Bepaalde personen die niet worden vertegenwoordigd door een gemachtigde die beroepsmatig rechtsbijstand verleent, mogen per post beroep in cassatie instellen. Dit zijn natuurlijke personen en verenigingen waarvan de statuten niet zijn opgenomen in een notariële akte.

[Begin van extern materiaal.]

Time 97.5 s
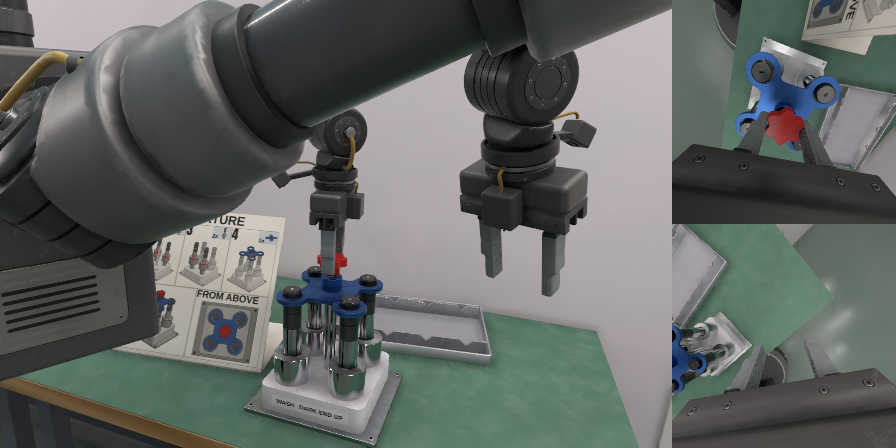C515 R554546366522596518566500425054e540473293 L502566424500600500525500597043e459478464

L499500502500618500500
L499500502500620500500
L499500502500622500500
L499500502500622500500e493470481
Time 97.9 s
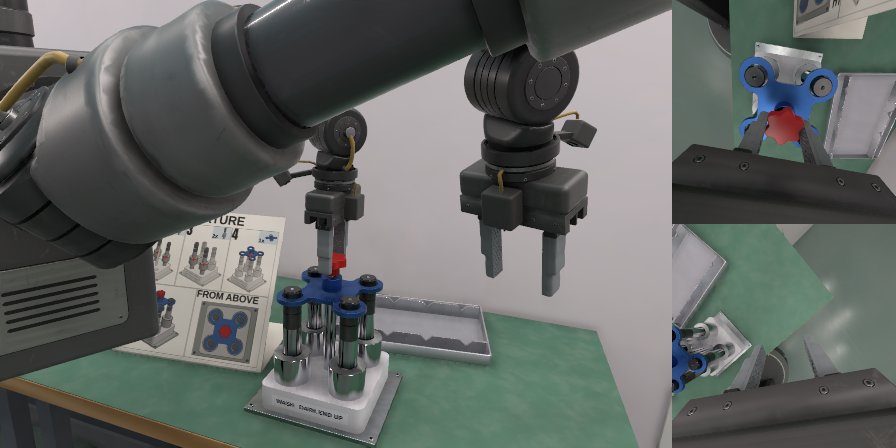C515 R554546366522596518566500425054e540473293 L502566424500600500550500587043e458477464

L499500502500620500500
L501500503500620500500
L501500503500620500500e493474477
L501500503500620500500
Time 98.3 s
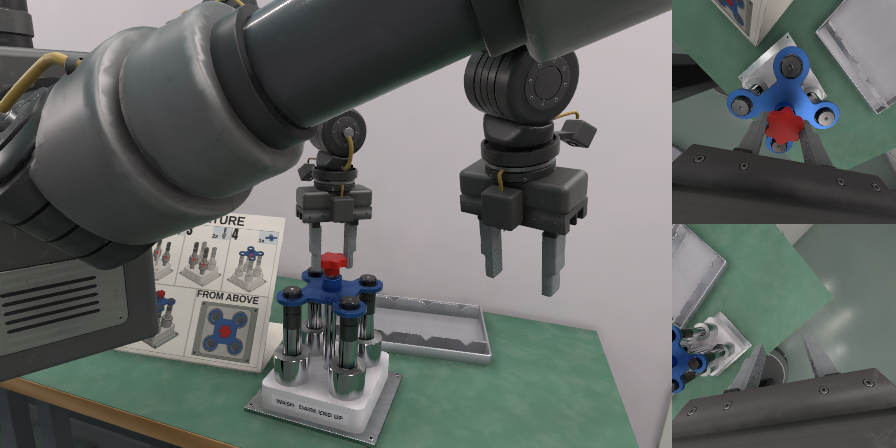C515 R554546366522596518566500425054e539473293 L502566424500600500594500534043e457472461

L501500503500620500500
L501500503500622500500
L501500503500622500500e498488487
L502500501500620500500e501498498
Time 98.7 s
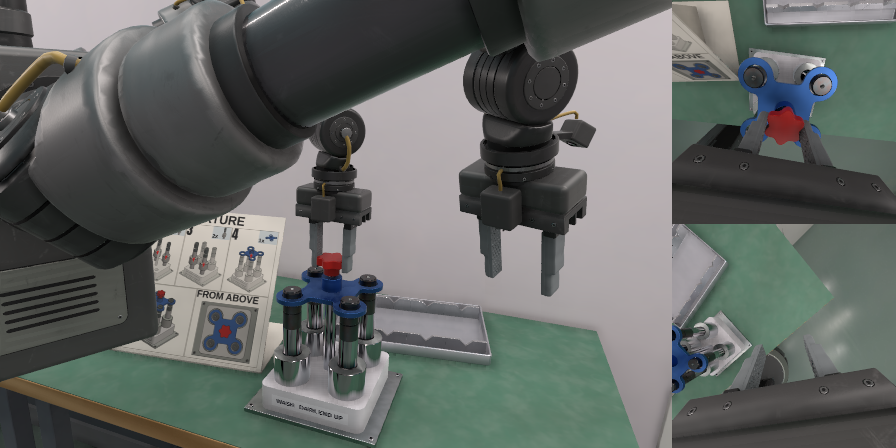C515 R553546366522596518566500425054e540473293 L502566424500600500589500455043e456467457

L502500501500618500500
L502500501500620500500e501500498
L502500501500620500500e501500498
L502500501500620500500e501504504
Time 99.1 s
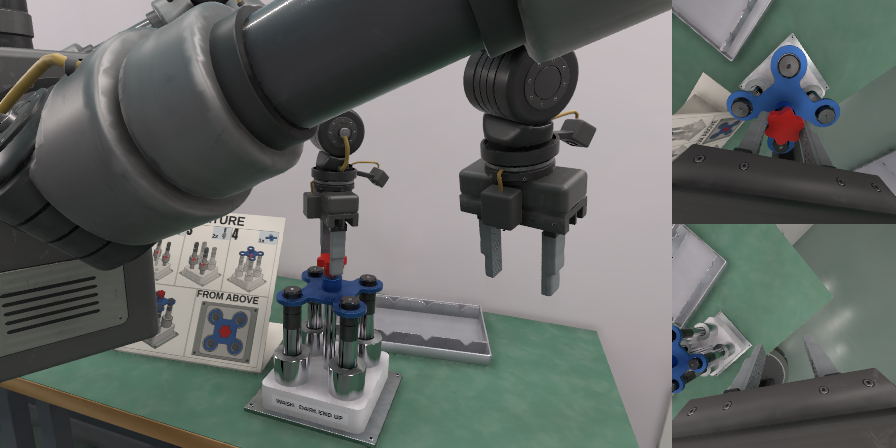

Als zij geen gebruik willen maken van digitaal procederen kunnen deze personen het beroepschrift in cassatie sturen aan
de Hoge Raad der Nederlanden (belastingkamer), postbus 20303, 2500 EH Den Haag.Alle andere personen en gemachtigden die beroepsmatig rechtsbijstand verlenen, zijn in beginsel verplicht digitaal te procederen (zie
www.hogeraad.nl).
Bij het instellen van beroep in cassatie moet het volgende in acht worden genomen:
1. bij het beroepschrift wordt een afschrift van deze uitspraak gevoegd;
2 - ( alleen bij procederen op papier) het beroepschrift moet ondertekend zijn;
3 - het beroepschrift moet ten minste het volgende vermelden:
a. de naam en het adres van de indiener;
b. de dagtekening;
c. een omschrijving van de uitspraak waartegen het beroep in cassatie is gericht;
d. de gronden van het beroep in cassatie.
Voor het instellen van beroep in cassatie is griffierecht verschuldigd. Na het instellen van beroep in cassatie ontvangt de indiener een nota griffierecht van de griffier van de Hoge Raad. In het cassatieberoepschrift kan de Hoge Raad verzocht worden om de wederpartij te veroordelen in de proceskosten.